In the same vein, Patricia Chemor called on the region to maintain its global leadership on matters of population and development and said that, given the complexity of national challenges, joint and coordinated work is the only viable way to continue forging ahead on implementation of the Montevideo Consensus.

This document – adopted at the first meeting of the Conference, held in 2013 in Uruguay – is the region’s most important intergovernmental agreement on population and development.

Esteban Caballero, meanwhile, underscored that the 2030 Agenda and the Montevideo Consensus call for duly integrating the economic, social and environmental spheres.

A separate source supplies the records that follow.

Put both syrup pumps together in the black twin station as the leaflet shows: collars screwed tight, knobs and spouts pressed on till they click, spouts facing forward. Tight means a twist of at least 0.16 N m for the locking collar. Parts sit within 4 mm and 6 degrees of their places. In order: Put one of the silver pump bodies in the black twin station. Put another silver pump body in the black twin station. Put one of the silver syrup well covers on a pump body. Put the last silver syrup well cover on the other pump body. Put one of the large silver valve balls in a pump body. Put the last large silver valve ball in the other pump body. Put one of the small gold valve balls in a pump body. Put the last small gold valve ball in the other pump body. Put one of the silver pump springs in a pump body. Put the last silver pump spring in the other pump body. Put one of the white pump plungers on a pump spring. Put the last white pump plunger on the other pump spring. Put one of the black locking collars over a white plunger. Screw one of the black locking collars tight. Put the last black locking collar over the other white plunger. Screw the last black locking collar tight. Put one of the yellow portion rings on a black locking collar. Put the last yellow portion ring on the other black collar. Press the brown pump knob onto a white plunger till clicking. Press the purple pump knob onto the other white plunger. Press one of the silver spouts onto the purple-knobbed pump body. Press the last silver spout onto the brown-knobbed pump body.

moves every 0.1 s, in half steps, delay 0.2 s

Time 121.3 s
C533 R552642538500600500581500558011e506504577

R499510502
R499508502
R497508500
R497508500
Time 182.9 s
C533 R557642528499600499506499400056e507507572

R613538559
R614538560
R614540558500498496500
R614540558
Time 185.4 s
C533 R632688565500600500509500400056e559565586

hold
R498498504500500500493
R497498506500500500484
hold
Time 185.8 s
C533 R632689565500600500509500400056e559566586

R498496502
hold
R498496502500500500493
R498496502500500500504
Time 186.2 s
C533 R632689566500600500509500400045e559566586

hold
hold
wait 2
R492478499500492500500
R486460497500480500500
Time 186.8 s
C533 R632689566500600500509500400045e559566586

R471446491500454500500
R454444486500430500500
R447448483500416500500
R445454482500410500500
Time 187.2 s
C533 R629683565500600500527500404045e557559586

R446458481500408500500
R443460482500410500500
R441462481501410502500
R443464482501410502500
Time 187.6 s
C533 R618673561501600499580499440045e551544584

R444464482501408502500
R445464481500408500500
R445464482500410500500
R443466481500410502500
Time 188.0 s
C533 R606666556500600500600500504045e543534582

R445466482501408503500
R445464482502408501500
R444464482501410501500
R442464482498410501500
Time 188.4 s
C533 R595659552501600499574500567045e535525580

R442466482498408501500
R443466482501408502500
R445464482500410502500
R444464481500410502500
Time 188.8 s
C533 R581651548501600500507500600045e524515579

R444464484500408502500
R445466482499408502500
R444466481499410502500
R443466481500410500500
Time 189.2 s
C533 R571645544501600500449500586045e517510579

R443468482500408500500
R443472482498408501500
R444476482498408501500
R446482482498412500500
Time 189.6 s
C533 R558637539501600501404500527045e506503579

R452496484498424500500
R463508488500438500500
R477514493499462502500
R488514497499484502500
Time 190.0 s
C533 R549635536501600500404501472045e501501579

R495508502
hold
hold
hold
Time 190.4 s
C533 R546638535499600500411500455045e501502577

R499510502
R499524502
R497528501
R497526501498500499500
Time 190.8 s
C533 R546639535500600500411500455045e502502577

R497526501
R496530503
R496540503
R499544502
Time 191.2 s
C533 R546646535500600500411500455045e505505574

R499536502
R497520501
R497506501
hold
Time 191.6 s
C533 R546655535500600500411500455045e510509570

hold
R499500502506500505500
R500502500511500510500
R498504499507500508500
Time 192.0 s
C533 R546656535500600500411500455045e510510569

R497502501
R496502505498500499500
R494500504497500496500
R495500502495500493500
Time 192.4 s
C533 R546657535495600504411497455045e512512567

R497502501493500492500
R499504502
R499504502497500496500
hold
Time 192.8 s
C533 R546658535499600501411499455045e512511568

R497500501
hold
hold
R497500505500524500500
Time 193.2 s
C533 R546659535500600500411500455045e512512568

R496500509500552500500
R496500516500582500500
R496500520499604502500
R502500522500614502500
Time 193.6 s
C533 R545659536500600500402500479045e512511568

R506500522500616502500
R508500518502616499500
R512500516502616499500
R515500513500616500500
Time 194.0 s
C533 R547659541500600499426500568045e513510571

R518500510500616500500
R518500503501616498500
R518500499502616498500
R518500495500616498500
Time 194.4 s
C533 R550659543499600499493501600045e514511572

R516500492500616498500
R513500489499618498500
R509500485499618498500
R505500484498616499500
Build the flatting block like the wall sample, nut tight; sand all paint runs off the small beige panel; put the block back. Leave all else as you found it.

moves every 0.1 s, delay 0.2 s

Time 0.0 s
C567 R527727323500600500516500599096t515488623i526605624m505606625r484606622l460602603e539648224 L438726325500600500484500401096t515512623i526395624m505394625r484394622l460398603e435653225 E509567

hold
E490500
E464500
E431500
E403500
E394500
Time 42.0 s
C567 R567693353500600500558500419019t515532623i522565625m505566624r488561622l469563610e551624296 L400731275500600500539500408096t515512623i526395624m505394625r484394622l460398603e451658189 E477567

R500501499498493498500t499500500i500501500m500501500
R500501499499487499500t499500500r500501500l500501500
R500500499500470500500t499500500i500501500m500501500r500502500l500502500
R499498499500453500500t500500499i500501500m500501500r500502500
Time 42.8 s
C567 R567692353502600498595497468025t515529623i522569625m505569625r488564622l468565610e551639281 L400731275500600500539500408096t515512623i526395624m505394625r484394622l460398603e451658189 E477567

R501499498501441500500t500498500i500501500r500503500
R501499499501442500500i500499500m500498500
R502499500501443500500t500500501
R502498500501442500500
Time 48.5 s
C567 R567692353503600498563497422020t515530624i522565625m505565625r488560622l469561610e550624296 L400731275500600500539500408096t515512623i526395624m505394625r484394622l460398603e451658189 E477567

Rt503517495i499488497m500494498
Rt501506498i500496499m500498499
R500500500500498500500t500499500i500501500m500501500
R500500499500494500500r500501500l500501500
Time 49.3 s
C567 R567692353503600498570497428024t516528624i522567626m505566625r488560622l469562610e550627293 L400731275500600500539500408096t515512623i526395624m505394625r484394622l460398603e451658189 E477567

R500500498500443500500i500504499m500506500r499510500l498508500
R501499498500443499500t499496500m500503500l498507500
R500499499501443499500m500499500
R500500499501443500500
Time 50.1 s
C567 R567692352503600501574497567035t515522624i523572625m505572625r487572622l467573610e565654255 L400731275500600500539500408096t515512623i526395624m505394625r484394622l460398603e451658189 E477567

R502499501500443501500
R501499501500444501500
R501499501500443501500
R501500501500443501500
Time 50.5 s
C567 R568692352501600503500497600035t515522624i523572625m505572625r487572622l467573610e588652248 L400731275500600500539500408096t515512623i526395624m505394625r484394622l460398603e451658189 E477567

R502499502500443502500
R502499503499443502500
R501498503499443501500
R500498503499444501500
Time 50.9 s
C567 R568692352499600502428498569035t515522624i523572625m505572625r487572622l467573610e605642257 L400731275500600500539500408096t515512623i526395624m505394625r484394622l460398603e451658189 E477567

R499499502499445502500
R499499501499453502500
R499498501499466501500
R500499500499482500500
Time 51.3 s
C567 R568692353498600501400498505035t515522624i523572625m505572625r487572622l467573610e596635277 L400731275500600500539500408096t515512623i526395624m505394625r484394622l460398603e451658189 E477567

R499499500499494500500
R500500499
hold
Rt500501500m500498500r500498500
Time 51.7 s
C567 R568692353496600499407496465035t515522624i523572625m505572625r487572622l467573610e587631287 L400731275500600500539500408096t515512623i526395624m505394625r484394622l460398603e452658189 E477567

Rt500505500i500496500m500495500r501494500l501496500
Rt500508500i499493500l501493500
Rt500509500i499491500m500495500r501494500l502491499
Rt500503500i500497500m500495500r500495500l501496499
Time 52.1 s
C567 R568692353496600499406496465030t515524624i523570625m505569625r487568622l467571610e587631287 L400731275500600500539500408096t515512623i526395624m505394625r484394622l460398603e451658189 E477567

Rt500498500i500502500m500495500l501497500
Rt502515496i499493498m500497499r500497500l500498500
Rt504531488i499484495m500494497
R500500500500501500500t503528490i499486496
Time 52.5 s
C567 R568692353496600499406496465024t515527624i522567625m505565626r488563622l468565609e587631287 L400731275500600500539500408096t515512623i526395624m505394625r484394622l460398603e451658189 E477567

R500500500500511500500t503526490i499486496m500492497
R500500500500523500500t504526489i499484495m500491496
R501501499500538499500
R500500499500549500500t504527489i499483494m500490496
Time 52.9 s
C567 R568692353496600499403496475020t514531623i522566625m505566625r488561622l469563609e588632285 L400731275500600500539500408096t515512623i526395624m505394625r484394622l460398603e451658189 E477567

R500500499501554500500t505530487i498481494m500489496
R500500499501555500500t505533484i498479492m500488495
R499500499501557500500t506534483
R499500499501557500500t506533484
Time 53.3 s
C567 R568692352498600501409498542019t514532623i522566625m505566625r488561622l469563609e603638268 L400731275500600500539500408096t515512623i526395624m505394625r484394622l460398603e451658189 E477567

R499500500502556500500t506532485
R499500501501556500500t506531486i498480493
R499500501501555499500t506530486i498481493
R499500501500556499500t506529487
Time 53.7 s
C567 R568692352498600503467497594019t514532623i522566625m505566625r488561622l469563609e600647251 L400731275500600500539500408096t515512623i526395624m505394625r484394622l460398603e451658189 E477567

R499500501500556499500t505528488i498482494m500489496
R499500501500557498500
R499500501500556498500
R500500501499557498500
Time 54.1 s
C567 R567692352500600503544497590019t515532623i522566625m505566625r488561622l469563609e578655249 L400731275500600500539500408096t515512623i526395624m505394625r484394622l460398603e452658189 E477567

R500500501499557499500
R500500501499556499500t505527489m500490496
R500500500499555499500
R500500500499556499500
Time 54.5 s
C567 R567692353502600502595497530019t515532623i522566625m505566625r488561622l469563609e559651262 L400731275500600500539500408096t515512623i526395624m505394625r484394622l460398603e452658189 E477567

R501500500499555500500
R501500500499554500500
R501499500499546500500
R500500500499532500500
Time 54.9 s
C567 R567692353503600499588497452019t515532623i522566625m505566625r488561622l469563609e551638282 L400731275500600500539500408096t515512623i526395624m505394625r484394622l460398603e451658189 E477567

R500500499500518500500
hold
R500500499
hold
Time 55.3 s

“For such a mission, the important thing is to address the issue from a population perspective, asking the question: Who is being left behind in development processes?” he sustained.

During the opening session, officials presented the Final Report of the Ad Hoc Working Group charged with preparing a proposal on the indicators for regional follow-up of the Montevideo Consensus.

The proposal by the ad hoc group, made up of experts from 17 countries in the region, is aimed at providing an indicator framework for drafting the regional report for follow-up of the Montevideo Consensus, supporting countries in the preparation of their national reports, and facilitating and promoting synergies and complementarity with other agendas, in particular with the 2030 Agenda for Sustainable Development.

The proposal includes a total of 140 indicators, 44 of them new, which address issues such as the population’s integration in sustainable development and the areas of childhood, adolescence and youth, aging, sexual and reproductive health, gender equality, internal and international migration, territorial inequality, and indigenous and Afro-descendant peoples.